The new House of Lords will be by appointment, but without political patronage. The important point is that the people nominated for appointment to the House of Lords will be elected by membership organisations. The Independent Appointments Commission will determine which membership organisations will provide nominations, and then appoint their nominations to the House. The appointments should be fixed term and require a renewed approval of their membership organisation (I am not in favour of term limits, but open to be persuaded if there are any good reasons). There could also be a right of recall to take into account situations when a Lord has proven to be unsuitable. If the Commons has fixed term parliaments then the Lords appointments should be of a different cycle (so if the Commons is 5 years, the Lords appointments could be for 3 or 7 years). Rather than appointing the House all in one go, and to keep some continuity, the appointments should be staggered (say, a third at a time).
So what sort of membership organisations would nominate peers? I suggest it should be a wide range, but the important point is that there is a membership. This will mean that trades unions, churches, charities and professional organisations can nominate members. So the Royal Colleges of medicine will have a member each, as will the Chartered Institute of Accountants, the Institute of Physics, RSPCA and the National Trust. The Inns of Court and other lawyers organisations will ensure that there are some legal experts in the chamber. Special care would be taken to make sure that most religions have a member. In addition, organisations like the AA and RAC and sports organisations like the Amateur Athletics Association will have members. The whole point is to ensure that as wide a range of experts as possible are in the chamber.

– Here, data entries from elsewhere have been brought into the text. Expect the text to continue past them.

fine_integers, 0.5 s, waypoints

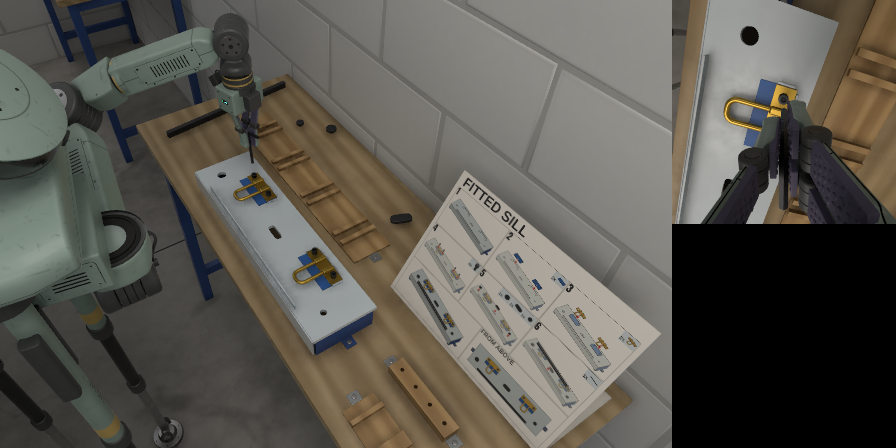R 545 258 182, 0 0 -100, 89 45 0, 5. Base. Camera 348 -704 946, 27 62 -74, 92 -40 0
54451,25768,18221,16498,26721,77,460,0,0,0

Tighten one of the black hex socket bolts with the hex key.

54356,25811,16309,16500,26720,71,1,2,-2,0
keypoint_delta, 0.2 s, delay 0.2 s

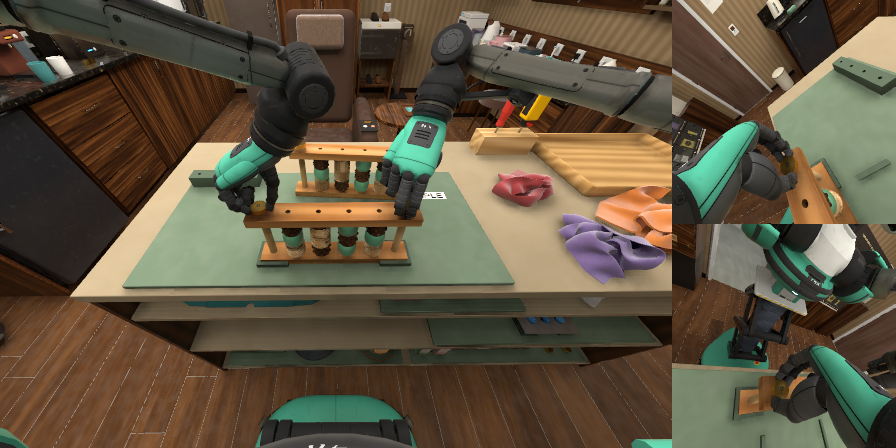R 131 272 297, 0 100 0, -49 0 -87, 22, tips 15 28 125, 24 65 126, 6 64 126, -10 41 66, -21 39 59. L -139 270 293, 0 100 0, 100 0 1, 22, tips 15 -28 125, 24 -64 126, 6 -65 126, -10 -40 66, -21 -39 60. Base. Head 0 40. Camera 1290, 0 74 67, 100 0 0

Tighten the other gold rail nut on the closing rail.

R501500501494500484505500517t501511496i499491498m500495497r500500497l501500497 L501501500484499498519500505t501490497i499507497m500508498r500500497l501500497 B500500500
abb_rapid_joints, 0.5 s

Each organisation must hold a ballot of their members, in effect, they will do this to nominate their most expert member who will provide their knowledge of their area of expertise to make our laws better.
This will make sure that political patronage is removed almost entirely from the process, while maintaining a chamber of experts elected by their peers. If the range of membership organisations who provide nominations is kept as wide as possible, then it means that everyone in the country will have at least one opportunity to vote for a nomination, and this will give some democratic legitimacy to the appointment.